The initial addition of the e1000e_check_me check instead
of just going with the confirmed fix of bumping the timeout
was already highly controversial and should IMHO never have
been done.

How big was the sample size for the "confirmed" fix? How many
different vendors were there within the mix? The problem is while it
may have worked for the case you encountered you cannot say with
certainty that it worked in all cases unless you had samples of all
the different hardware out there.

Combining this with an ever-growing allow-list on which every
new laptop model needs to be added separately + a new
"s0ix-enabled" ethertool flag, which existence is basically
an admission that the allow-list approach is flawed goes
from controversial to just plain not acceptable.

I don't view this as problematic, however this is some overhead to it.
One thing I don't know is if anyone has looked at is if the issue only
applies to a few specific system vendors. Currently the allow-list is
based on the subdevice ID. One thing we could look at doing is
enabling it based on the subvendor ID in which case we could
allow-list in large swaths of hardware with certain trusted vendors.
The only issue is that it pulls in any future parts as well so it puts
the onus on that manufacturer to avoid misconfiguring things in the
future.

If we go this route, we will likely get Dell, Lenovo (which had
the issue without the increased timeout) and maybe HP on the
allow-list, probably with a finer grained deny-list on top to
opt out on some models from these vendors where things turn
out to be buggy after all.

This:

1. Still requires a deny-list on top (at least this is very likely)
2. Leaves users of all but the 3 big vendors in the cold which
really is not a nice way to deal with this.

Well the beauty about the kernel is that you are always welcome to
submit a patch and we can debate it.
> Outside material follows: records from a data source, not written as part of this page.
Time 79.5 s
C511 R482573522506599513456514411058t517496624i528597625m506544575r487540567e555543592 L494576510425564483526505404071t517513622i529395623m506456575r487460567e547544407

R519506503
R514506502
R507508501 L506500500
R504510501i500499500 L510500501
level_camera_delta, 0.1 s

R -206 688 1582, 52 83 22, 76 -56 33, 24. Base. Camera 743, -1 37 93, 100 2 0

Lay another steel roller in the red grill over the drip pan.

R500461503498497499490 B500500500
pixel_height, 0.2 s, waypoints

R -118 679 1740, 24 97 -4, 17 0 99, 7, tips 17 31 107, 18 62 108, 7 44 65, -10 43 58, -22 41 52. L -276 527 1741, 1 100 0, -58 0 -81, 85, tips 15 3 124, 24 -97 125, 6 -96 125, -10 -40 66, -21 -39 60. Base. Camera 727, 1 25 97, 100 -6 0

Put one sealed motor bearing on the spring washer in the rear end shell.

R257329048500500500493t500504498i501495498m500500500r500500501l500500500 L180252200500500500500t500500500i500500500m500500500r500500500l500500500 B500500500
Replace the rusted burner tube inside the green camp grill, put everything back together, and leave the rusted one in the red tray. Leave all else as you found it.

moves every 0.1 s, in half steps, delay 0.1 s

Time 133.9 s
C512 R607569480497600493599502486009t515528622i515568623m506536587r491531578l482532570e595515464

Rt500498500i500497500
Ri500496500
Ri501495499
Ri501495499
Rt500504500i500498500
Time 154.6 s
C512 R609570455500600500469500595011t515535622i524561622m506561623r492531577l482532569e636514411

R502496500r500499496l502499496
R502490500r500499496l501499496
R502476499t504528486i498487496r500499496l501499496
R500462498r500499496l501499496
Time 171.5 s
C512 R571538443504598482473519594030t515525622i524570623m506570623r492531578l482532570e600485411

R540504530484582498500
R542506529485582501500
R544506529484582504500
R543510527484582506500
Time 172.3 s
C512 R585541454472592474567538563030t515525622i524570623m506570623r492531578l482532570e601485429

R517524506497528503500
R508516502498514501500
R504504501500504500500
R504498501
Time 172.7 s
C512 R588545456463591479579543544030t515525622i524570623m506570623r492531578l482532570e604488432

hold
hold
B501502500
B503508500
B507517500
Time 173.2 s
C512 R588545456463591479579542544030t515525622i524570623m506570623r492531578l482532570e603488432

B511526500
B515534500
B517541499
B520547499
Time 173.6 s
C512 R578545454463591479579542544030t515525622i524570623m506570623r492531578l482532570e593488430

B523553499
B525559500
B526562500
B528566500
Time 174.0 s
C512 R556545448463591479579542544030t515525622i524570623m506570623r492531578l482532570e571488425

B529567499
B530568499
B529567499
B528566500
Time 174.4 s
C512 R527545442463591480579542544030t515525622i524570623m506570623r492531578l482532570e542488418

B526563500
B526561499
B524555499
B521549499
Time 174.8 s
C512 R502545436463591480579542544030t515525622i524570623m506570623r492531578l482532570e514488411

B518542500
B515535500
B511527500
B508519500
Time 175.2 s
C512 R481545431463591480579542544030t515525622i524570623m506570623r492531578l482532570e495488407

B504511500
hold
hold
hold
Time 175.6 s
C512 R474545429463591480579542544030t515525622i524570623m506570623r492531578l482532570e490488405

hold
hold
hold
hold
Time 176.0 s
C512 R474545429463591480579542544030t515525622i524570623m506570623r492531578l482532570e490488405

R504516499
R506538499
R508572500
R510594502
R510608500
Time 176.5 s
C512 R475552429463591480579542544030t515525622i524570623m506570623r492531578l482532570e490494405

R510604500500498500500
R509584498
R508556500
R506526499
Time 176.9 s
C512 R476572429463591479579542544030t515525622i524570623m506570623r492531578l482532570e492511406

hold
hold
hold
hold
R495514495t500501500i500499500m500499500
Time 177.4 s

I know in the case of the Intel
10G NIC there was a patch that added a module parameter for overriding
the PHY allow-list so that the NIC would try to enable whatever PHY
was connected to it. Perhaps you could submit a similar patch that
would allow your timer approach and add a warning indicating that if
you see PHY hangs the s0ix issue may be responsible.

Again, the ME/AMT system not POR on Linux. We can't guarantee smooth working Linux platforms with ME.
We will consult with our Architecture regards this approach (ULP_CONFIG_DONE time out and privileged flag for S0ix) - I will reply soon.
Thanks,
Sasha